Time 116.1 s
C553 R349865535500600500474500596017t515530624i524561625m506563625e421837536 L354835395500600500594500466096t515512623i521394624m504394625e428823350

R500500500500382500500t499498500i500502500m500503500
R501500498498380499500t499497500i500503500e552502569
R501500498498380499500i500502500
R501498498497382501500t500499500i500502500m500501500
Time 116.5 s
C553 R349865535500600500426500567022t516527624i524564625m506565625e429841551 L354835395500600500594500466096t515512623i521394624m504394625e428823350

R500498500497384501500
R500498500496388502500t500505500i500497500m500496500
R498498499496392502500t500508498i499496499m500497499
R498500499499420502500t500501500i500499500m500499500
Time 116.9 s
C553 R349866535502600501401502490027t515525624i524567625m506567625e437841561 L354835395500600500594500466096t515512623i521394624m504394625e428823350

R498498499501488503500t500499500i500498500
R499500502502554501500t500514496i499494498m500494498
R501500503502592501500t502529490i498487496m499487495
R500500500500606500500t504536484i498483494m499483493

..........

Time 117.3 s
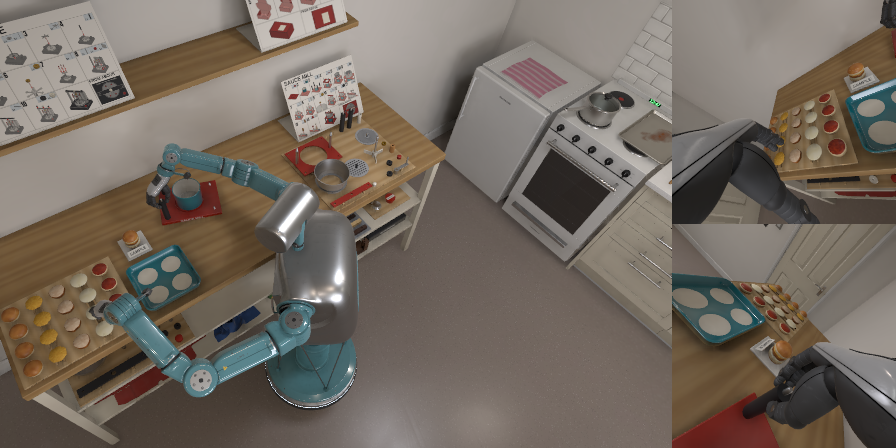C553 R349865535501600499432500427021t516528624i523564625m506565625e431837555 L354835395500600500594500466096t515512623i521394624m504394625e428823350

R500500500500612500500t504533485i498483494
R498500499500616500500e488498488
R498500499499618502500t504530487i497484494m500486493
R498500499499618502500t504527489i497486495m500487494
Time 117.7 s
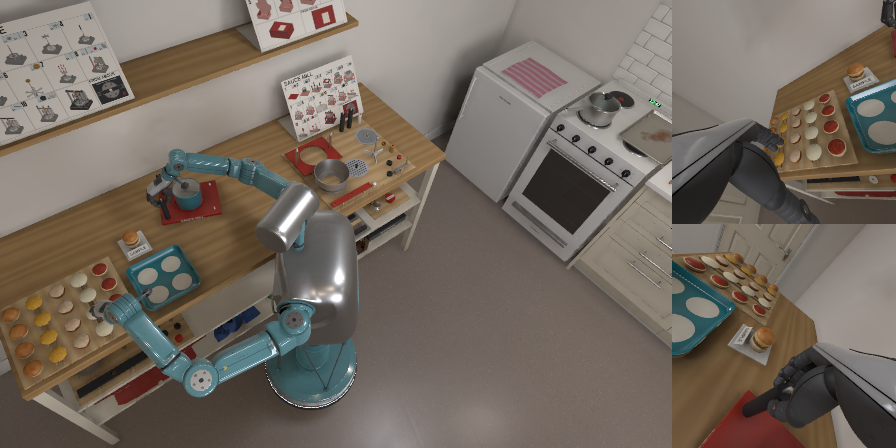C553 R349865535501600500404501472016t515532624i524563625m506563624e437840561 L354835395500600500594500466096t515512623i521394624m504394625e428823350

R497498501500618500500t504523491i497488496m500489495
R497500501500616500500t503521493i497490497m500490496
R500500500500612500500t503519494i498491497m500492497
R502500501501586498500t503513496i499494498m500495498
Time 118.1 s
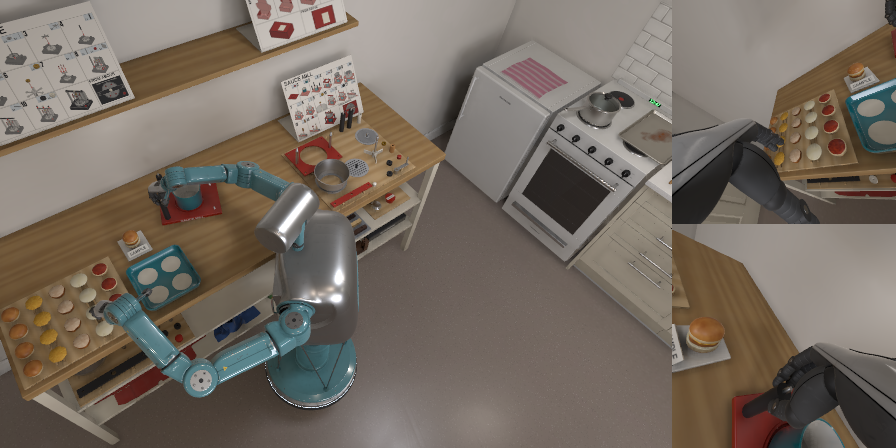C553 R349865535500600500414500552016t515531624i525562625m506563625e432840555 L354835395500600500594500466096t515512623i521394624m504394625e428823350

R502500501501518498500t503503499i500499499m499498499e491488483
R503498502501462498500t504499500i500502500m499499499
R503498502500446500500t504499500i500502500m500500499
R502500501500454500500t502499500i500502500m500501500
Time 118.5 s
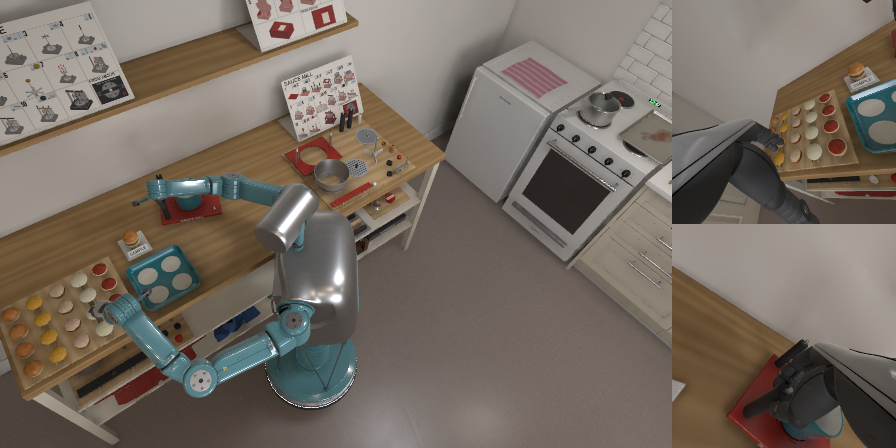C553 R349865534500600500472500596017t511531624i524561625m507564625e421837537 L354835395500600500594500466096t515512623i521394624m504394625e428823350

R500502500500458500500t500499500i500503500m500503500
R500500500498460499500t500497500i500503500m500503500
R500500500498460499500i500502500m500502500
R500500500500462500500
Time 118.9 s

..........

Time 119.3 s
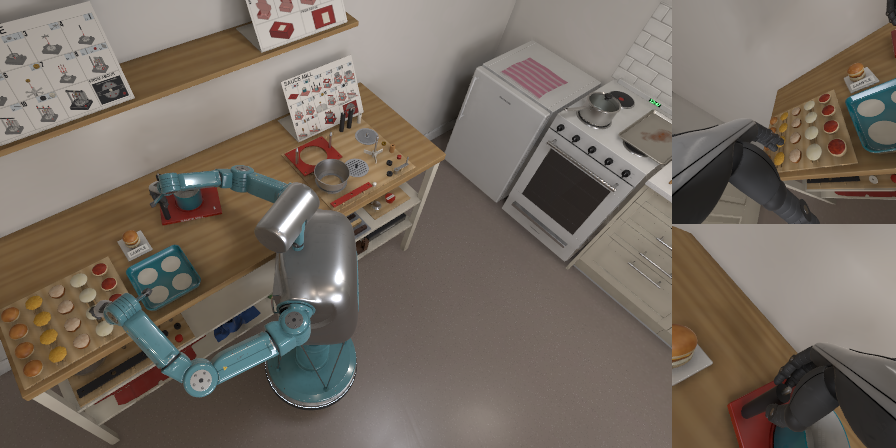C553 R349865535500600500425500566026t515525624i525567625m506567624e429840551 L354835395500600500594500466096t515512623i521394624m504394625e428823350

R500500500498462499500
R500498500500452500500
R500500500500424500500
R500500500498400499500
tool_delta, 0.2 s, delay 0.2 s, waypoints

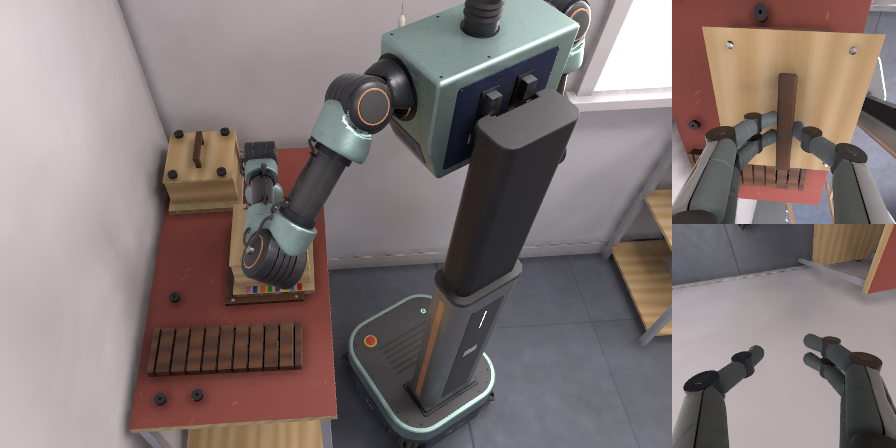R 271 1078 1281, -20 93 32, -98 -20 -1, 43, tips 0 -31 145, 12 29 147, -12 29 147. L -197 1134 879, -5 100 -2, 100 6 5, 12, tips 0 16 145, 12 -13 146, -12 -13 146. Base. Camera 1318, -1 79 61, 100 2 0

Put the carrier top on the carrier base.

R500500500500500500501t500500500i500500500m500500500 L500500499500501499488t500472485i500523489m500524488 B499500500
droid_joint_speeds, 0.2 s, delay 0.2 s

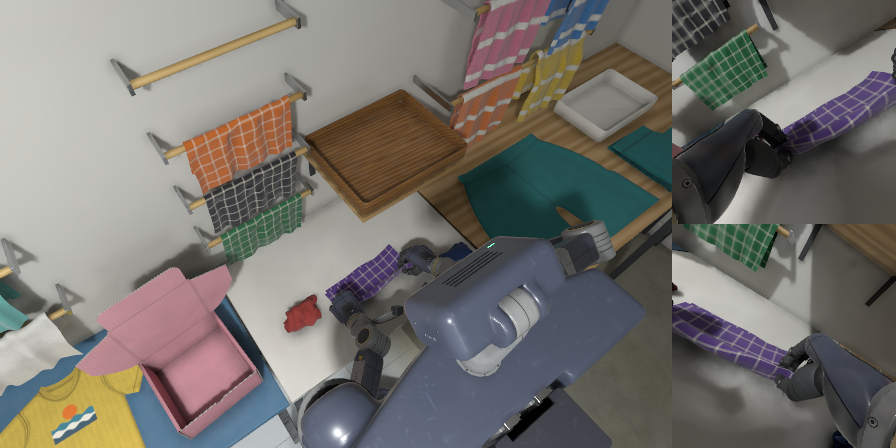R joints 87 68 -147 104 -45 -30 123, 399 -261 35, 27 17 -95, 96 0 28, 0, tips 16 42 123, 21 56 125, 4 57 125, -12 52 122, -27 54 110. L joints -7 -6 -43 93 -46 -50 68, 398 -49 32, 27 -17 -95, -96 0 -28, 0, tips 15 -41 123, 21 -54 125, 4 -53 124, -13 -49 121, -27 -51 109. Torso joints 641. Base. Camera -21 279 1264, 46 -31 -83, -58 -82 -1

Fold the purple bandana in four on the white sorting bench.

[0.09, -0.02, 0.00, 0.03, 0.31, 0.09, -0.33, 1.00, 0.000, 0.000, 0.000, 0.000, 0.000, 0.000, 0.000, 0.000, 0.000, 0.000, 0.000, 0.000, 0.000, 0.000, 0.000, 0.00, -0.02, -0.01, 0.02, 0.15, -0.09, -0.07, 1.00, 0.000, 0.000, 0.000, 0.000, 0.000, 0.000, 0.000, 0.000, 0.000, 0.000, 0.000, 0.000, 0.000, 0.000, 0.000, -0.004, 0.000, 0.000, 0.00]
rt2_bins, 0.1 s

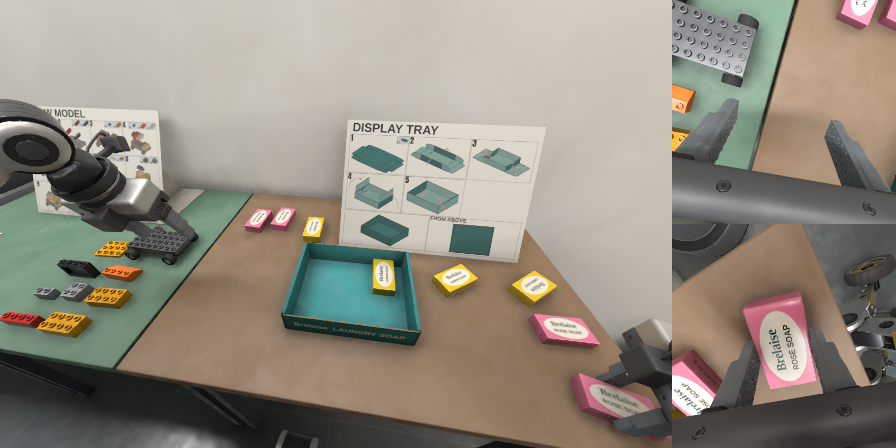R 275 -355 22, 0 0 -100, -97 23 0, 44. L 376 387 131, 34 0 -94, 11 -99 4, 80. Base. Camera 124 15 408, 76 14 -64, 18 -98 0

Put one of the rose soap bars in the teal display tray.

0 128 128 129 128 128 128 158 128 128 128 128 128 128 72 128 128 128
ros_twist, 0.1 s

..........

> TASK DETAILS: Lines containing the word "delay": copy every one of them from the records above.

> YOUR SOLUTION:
tool_delta, 0.2 s, delay 0.2 s, waypoints
droid_joint_speeds, 0.2 s, delay 0.2 s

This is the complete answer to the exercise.